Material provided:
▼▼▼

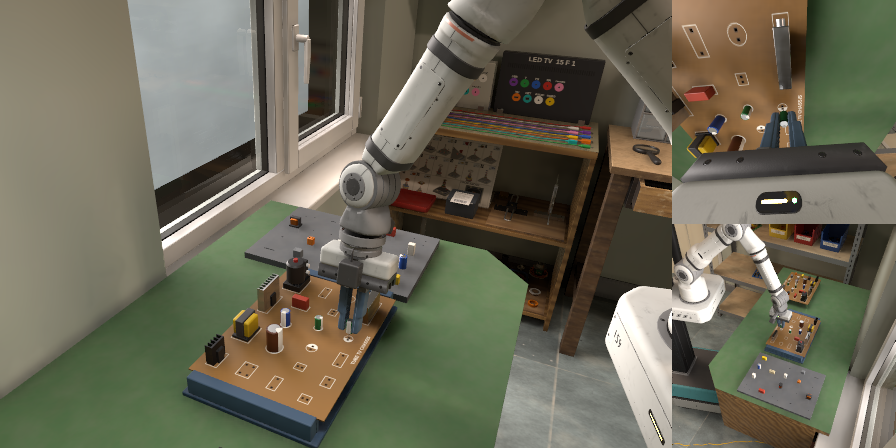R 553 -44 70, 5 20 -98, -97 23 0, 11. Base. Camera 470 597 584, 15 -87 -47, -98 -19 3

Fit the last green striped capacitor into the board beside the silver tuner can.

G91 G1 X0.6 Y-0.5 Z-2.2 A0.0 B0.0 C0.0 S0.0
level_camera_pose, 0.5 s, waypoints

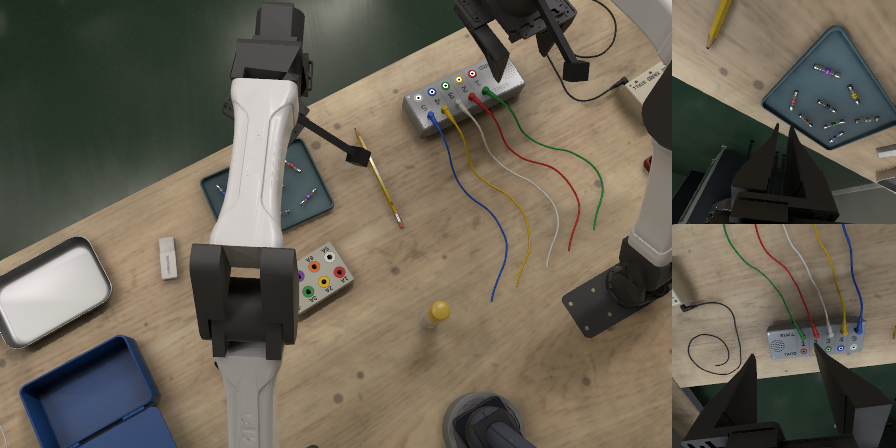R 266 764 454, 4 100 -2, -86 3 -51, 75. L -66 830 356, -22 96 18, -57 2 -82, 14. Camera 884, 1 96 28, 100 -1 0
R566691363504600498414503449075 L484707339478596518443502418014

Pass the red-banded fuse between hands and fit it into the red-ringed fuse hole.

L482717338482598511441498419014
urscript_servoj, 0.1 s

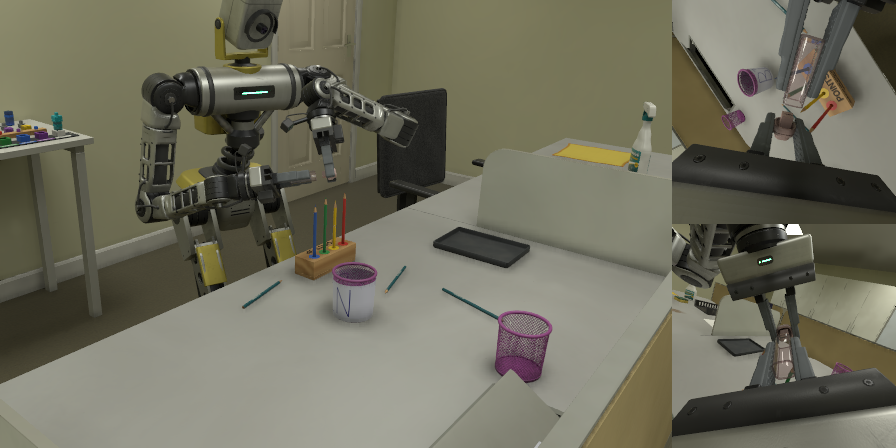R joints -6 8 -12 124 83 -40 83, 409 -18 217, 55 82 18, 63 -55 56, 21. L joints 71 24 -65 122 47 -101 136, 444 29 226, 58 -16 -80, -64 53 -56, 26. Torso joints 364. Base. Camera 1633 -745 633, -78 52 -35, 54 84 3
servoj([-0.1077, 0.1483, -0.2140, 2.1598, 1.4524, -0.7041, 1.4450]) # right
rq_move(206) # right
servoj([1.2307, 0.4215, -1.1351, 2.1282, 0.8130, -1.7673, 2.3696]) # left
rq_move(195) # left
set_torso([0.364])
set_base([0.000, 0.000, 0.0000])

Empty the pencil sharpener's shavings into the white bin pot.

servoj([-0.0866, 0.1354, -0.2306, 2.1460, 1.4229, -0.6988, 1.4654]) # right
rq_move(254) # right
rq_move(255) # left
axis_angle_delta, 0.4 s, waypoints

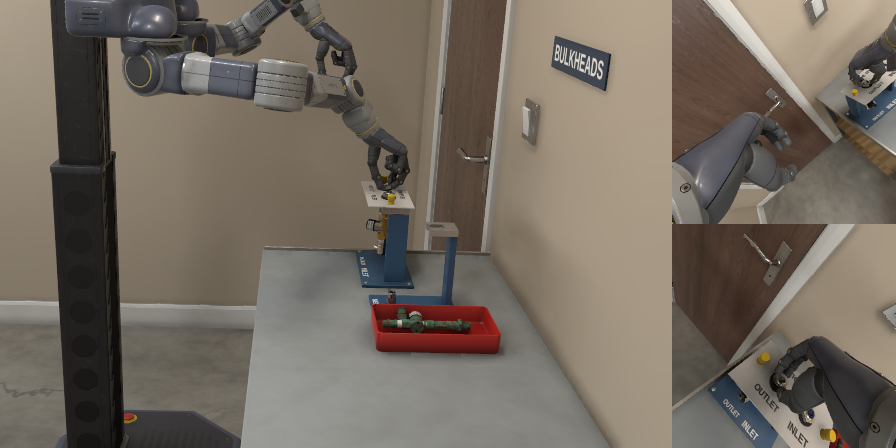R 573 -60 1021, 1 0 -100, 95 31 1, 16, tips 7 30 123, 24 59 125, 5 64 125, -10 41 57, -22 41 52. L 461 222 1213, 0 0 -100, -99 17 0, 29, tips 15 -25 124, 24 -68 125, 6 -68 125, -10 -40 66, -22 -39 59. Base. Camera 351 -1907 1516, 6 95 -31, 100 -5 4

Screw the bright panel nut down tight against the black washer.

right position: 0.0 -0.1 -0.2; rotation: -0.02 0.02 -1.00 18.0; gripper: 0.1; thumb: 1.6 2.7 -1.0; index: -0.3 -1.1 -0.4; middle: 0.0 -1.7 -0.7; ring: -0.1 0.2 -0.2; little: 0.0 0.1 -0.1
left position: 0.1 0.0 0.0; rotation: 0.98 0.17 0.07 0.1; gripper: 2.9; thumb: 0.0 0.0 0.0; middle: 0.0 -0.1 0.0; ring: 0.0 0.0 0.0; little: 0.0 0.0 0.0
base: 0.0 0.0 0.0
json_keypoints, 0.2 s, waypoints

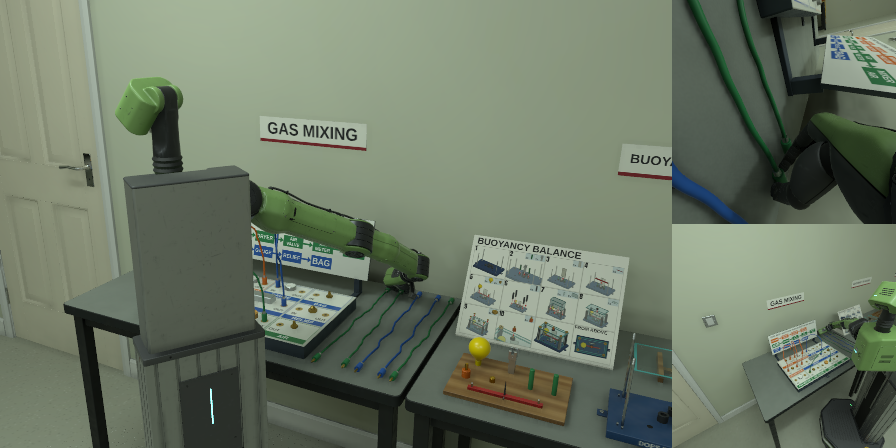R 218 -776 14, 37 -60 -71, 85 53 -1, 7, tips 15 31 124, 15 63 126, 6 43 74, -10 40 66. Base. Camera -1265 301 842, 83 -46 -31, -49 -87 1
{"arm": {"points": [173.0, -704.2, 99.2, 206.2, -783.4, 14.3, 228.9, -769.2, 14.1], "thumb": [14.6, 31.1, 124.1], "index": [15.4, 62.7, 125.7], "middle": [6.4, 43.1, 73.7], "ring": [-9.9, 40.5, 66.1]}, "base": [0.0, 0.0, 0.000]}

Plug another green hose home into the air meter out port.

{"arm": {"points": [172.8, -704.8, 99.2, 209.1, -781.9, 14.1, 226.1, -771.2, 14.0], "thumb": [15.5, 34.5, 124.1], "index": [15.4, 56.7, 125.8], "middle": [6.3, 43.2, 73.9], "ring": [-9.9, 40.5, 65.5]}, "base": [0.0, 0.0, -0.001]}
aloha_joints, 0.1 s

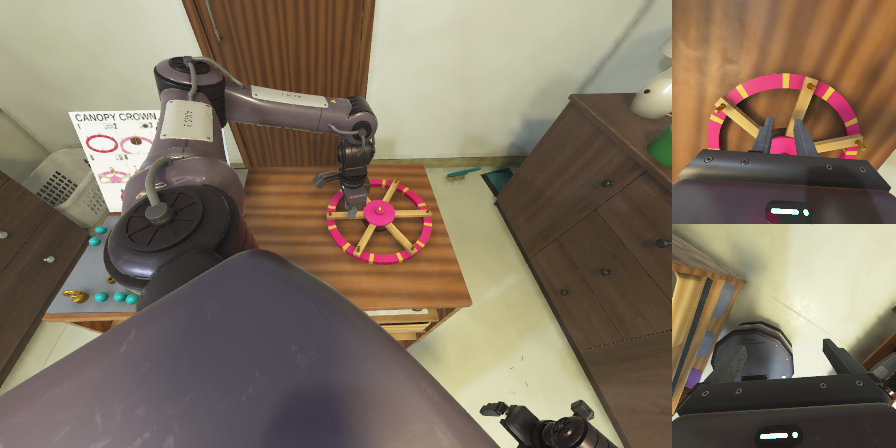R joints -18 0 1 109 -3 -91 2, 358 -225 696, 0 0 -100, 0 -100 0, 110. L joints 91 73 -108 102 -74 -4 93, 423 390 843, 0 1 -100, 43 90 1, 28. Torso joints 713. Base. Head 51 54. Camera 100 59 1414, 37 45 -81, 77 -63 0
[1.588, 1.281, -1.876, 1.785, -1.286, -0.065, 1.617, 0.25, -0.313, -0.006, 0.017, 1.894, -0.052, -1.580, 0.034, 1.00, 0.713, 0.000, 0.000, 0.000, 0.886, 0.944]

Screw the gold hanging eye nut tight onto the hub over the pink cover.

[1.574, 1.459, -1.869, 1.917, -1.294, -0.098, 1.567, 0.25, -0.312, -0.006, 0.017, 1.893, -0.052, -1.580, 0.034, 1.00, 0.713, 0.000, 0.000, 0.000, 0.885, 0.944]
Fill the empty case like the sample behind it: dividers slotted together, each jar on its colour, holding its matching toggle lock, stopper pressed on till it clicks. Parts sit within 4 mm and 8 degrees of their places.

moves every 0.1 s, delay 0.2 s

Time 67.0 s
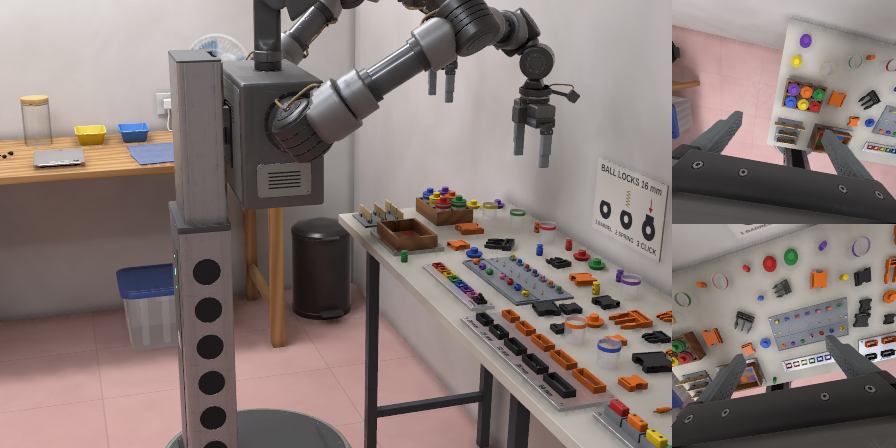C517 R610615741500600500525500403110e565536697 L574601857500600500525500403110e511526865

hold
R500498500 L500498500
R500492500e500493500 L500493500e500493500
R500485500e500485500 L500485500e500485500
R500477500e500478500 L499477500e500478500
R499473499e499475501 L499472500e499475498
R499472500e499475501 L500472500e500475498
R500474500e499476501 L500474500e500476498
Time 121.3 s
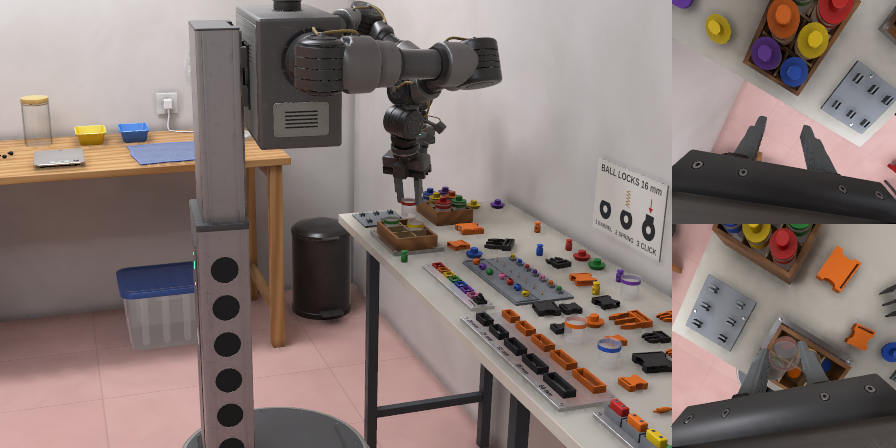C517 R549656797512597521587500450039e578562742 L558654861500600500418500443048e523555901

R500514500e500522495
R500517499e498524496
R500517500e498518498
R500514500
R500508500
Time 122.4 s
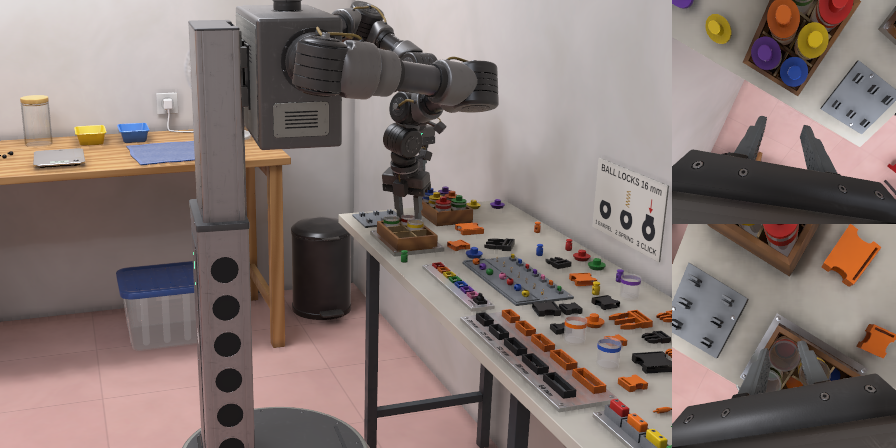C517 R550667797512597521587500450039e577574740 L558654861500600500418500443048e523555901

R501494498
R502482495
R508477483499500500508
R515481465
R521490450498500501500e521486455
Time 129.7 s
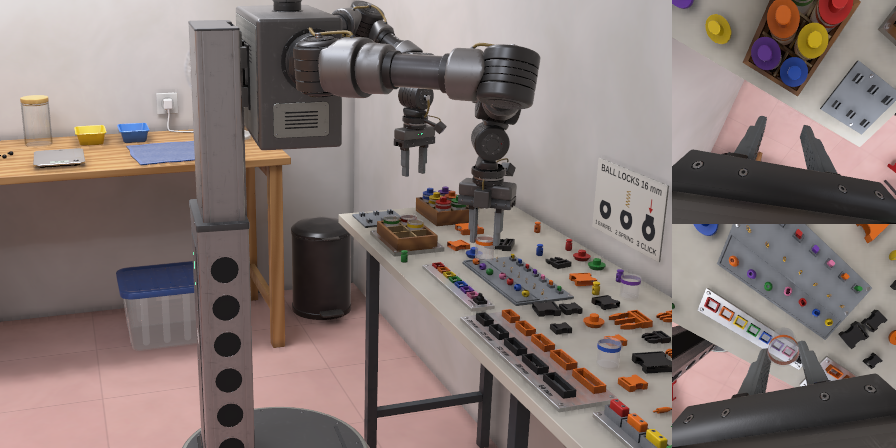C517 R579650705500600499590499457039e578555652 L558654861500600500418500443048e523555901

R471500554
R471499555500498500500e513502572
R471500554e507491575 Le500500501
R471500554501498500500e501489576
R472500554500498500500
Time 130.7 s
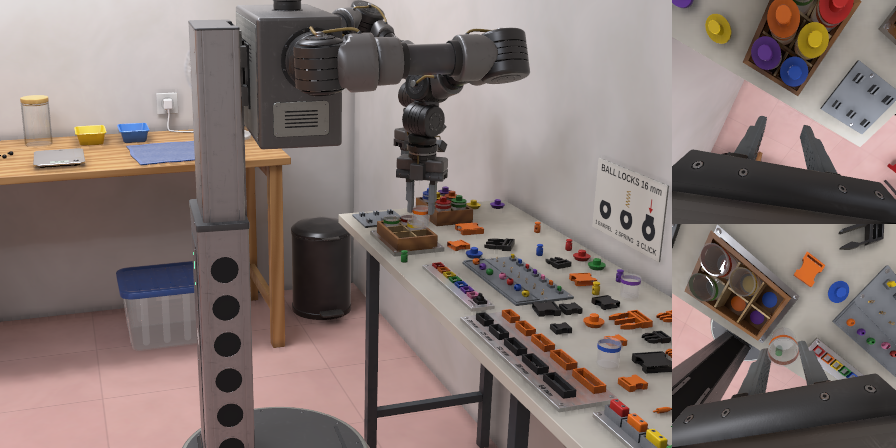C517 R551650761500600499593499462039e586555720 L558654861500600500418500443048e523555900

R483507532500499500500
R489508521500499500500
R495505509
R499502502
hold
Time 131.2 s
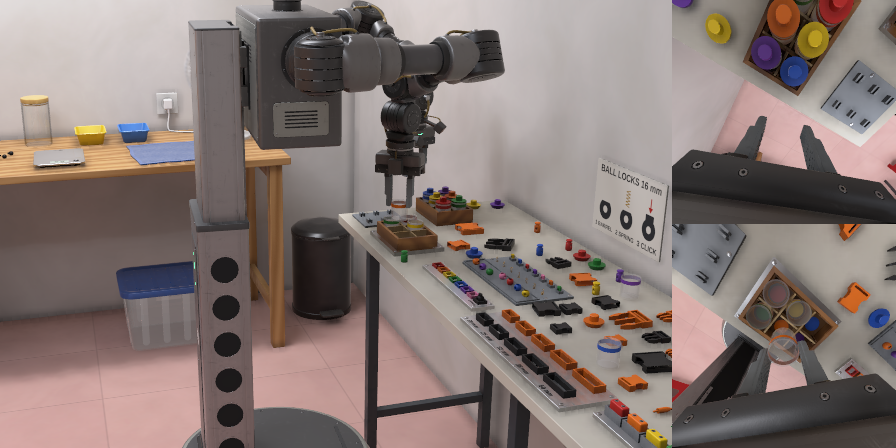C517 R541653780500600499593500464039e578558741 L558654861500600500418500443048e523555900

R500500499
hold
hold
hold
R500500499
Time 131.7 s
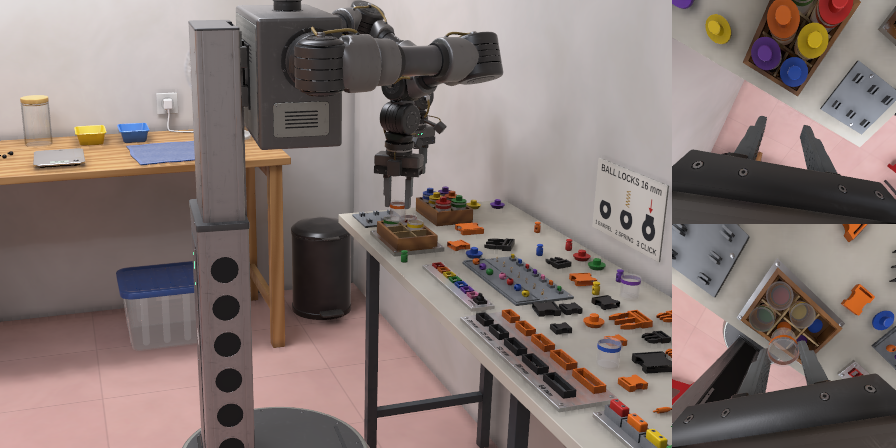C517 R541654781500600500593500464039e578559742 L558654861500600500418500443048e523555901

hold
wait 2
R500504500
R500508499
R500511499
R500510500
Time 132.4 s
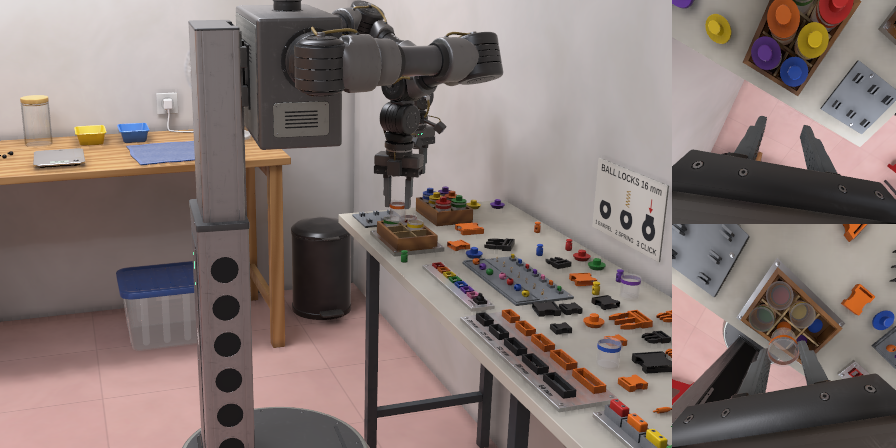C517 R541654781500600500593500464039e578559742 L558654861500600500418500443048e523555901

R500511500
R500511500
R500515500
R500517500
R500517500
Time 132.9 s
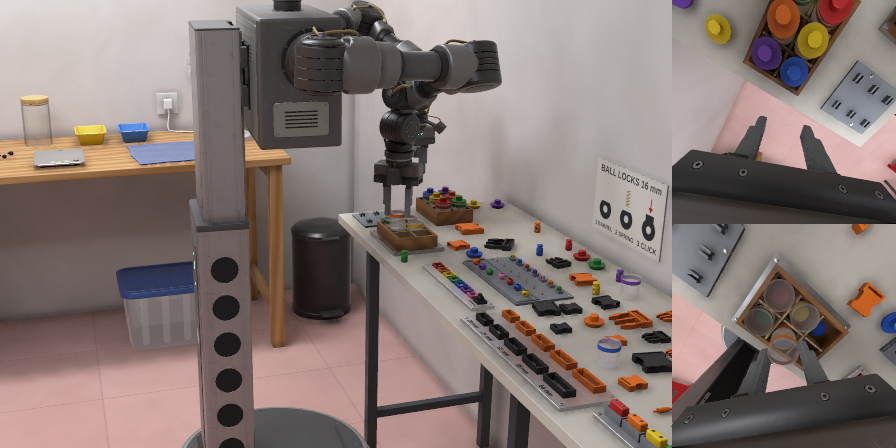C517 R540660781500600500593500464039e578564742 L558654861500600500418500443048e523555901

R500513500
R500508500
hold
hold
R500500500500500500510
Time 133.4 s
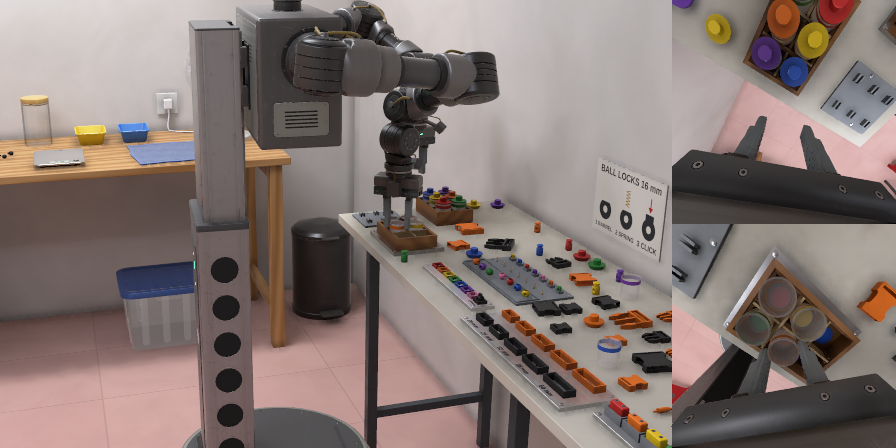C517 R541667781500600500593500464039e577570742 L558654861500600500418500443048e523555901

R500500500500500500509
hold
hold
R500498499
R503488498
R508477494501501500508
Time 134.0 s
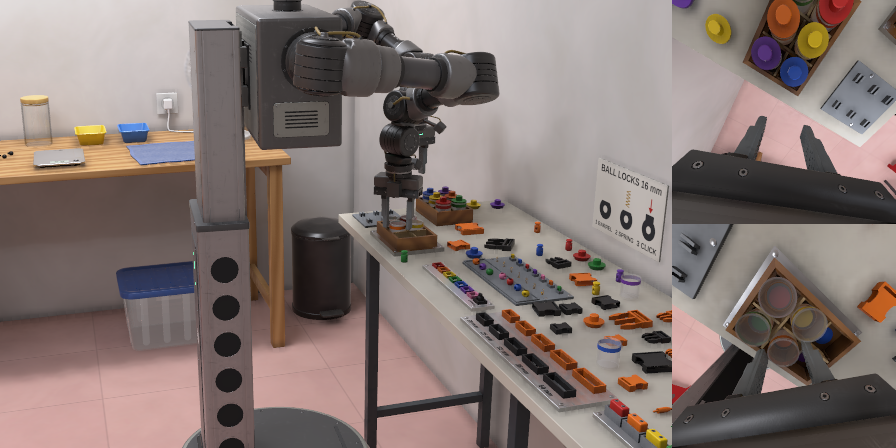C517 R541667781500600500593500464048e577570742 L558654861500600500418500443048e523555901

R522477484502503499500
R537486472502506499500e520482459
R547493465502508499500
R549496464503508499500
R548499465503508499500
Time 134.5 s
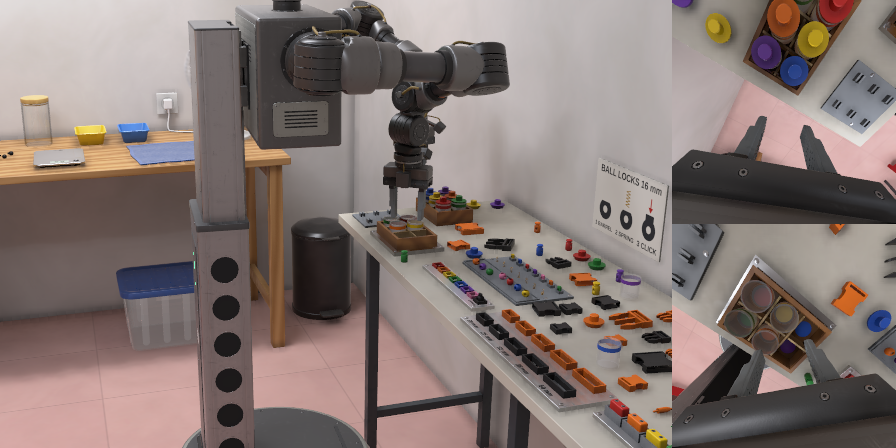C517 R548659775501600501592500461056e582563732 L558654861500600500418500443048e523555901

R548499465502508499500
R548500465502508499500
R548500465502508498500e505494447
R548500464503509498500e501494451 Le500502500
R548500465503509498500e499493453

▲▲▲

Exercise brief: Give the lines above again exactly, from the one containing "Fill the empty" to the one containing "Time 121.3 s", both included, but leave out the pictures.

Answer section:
Fill the empty case like the sample behind it: dividers slotted together, each jar on its colour, holding its matching toggle lock, stopper pressed on till it clicks. Parts sit within 4 mm and 8 degrees of their places.

moves every 0.1 s, delay 0.2 s

Time 67.0 s
C517 R610615741500600500525500403110e565536697 L574601857500600500525500403110e511526865

hold
R500498500 L500498500
R500492500e500493500 L500493500e500493500
R500485500e500485500 L500485500e500485500
R500477500e500478500 L499477500e500478500
R499473499e499475501 L499472500e499475498
R499472500e499475501 L500472500e500475498
R500474500e499476501 L500474500e500476498
Time 121.3 s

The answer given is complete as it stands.